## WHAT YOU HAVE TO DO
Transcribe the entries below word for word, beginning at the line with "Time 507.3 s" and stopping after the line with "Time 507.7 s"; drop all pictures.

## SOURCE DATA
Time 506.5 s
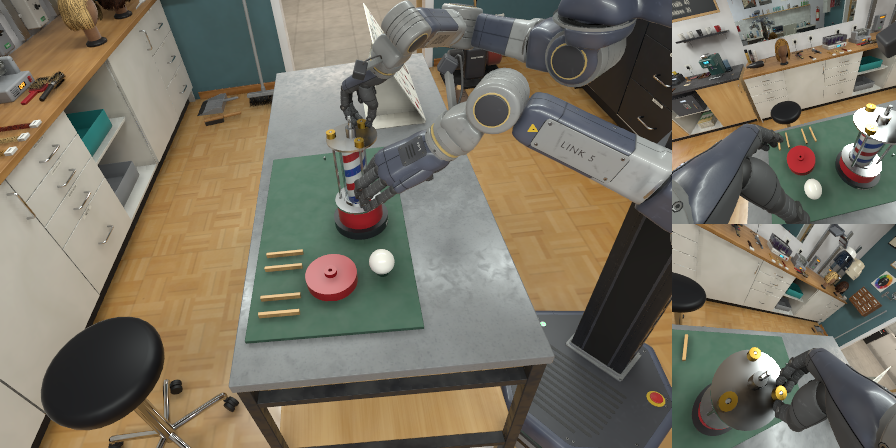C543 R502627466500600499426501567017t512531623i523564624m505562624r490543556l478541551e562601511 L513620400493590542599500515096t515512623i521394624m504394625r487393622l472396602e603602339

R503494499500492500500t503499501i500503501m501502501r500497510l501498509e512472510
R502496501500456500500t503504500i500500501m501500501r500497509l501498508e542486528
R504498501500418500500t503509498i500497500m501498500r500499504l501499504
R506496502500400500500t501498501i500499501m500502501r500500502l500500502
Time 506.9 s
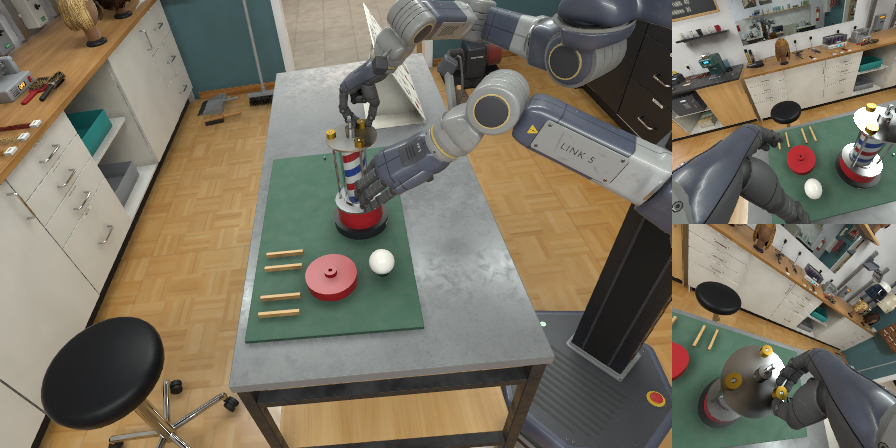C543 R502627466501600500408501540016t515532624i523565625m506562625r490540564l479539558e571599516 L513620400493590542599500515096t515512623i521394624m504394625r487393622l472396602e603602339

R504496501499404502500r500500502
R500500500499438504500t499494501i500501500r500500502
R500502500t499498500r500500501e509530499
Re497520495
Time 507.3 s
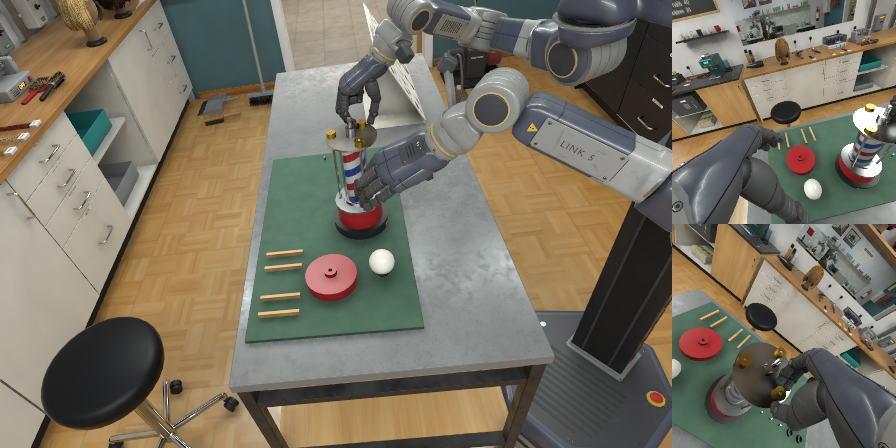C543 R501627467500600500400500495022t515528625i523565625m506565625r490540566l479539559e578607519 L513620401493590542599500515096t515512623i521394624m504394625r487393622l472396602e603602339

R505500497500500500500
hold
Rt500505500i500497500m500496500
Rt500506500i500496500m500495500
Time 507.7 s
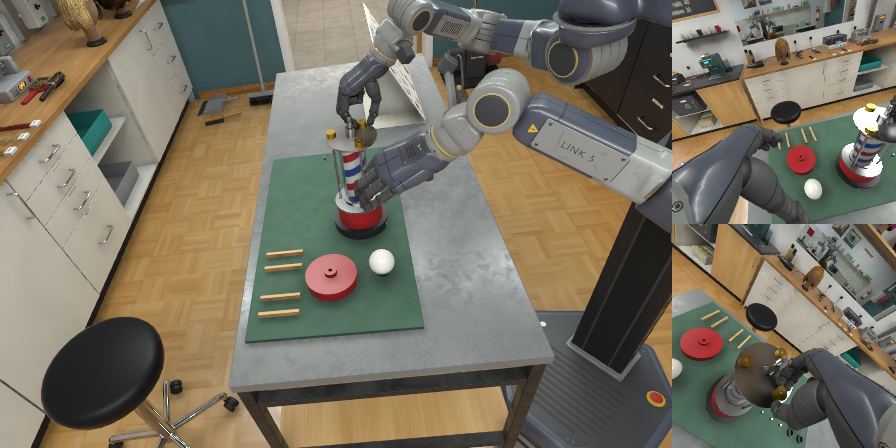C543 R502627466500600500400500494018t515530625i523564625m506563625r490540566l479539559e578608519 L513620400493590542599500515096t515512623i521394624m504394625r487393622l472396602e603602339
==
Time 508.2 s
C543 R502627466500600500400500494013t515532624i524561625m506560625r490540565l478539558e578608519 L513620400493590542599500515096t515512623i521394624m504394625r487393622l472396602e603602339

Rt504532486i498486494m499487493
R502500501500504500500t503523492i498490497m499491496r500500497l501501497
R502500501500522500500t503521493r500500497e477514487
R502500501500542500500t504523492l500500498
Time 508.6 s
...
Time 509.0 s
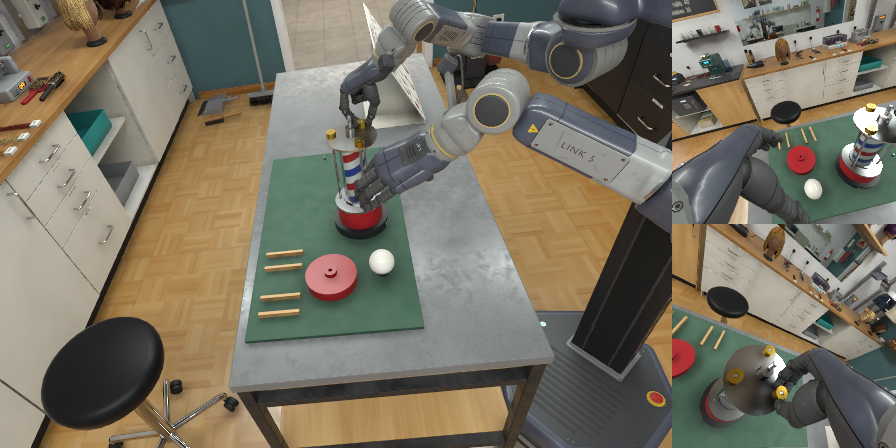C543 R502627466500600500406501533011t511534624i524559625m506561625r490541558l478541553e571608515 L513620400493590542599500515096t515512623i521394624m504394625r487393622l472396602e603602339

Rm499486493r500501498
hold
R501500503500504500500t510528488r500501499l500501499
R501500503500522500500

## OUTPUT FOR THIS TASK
Time 507.3 s
C543 R501627467500600500400500495022t515528625i523565625m506565625r490540566l479539559e578607519 L513620401493590542599500515096t515512623i521394624m504394625r487393622l472396602e603602339

R505500497500500500500
hold
Rt500505500i500497500m500496500
Rt500506500i500496500m500495500
Time 507.7 s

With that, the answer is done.